Mention roofing to homeowners and their thoughts usually turn to shingles.
Talk roofing with Brian Chambers of Owens Corning and you hear about a trio of elements that go into creating a roof with a long life. Shingles are icing on the cake, but what's underneath is important, too.
Chambers considers a roof to be he sum of its parts: free-flowing ventilation, protective underlayment and good shingles. In other words, a roof is a system of equally critical components.
"Shingles are important, but so are the other two elements if a roof is to do what it's supposed to, and that's protect the home and look good," says Chambers, the company's vice president of residential roofing.
Ventilation is the key to a roof's survival. Moisture and excessive heat milling about in an attic stunt roof life faster than nearly any other factor. Trapped heat and humidity create a breeding ground for mold, contribute to deterioration of a roof substructure and can "cook" shingles from the inside out.
Ridge vents placed at the crown of a roof are a new escape route for heat and humidity, augmenting the familiar square "box" vents typically seen about midway up the roof.
Proper ventilation draws external air up through soffit slits beneath the eaves and out through the vents. Chambers says the goal is to achieve a "balanced air flow" where attic temperatures and moisture content are identical to outside air. It's a mistake to think attic air should be warm and therefore part of the home insulation process. "Good insulation is the thermal barrier that traps heat in living areas, not up in your attic," says Chambers.
Felt sub-layers beneath shingles have been supplemented by saturated asphalt "ice and water shields." This adhesive-backed sheeting provides superior protection, especially when laid in valleys and eaves, against invasive rainwater and ice dams that can cause leaks or lead to rotting of roof timbers. (Ice dams form when heated air escapes through the roof and melts snow. The melted snow refreezes in a series of layers -- all the more reason to keep attic temperatures to a minimum.)
And now for the crowning touch -- the all-important shingles.
Consumers see a plethora of new shingle styles. Premium shingles referred to as "architectural" or laminates have boomed, from 10 percent of the market 10 years ago to more than 50 percent today.
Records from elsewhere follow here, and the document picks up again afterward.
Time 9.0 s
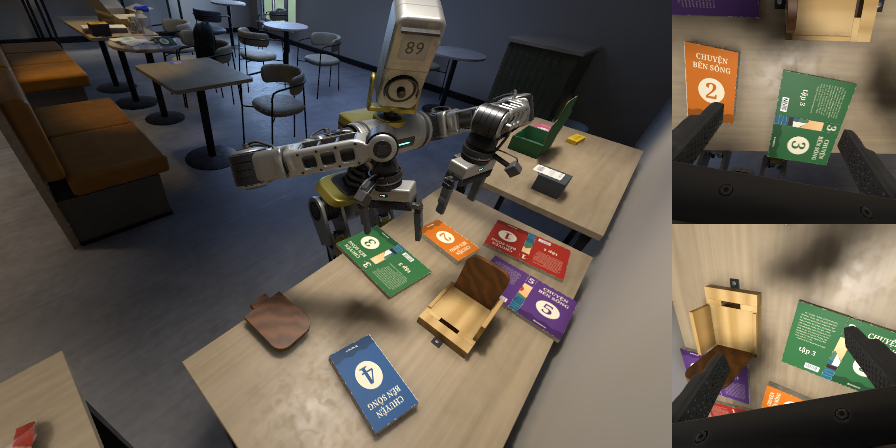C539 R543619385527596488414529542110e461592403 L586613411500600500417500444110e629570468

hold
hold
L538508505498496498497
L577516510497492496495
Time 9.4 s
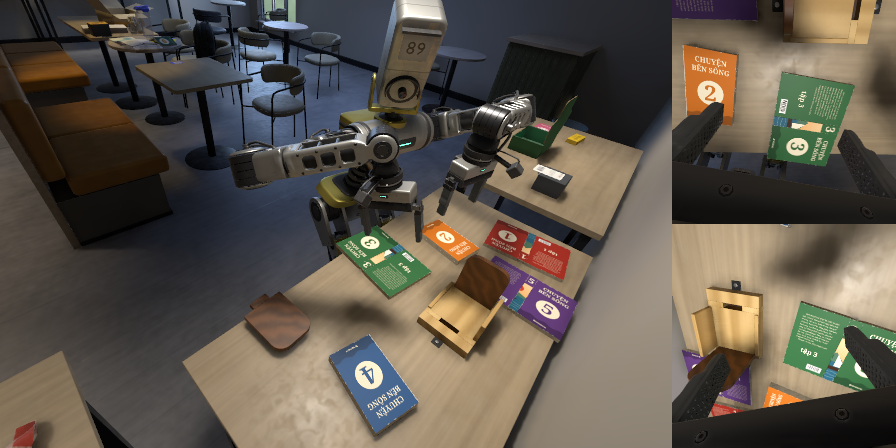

These two-ply varieties are replacing three-tab shingles among homeowners who want more color options or the look of slate or shake shingles without the high cost. There's even a super-laminate category of ultra-heavy shingles with limited lifetime warranties. (Warranties of 20-50 years are common on even basic shingles.)
It's little wonder that homeowners want more shingle color and style choices. A roof accounts for as much as one-third of the visible exterior of the house. A good-looking roof has curb appeal, contributing to the house's resale value.
Chambers says the days are gone when homeowners could simply nail on new shingles and climb back down their ladders. He says his company leans toward a network of installation professionals who understand a roof in its entirety.
The big question is knowing when it's time to say goodbye to your old roof. Chambers lists telltale signs of roof deterioration homeowners can readily spot:
* Buckled, cracked, warped or split shingles. This applies to both asphalt and wood shake shingles.
* Excessive granule loss. Some loss is normal but watch for large accumulations in your gutters.
* Blistered shingles.
* In the attic, look for signs of leaks or water spots on plywood or particleboard.
* Attic timbers may show signs of mold, rot or insect decay caused by excessive moisture.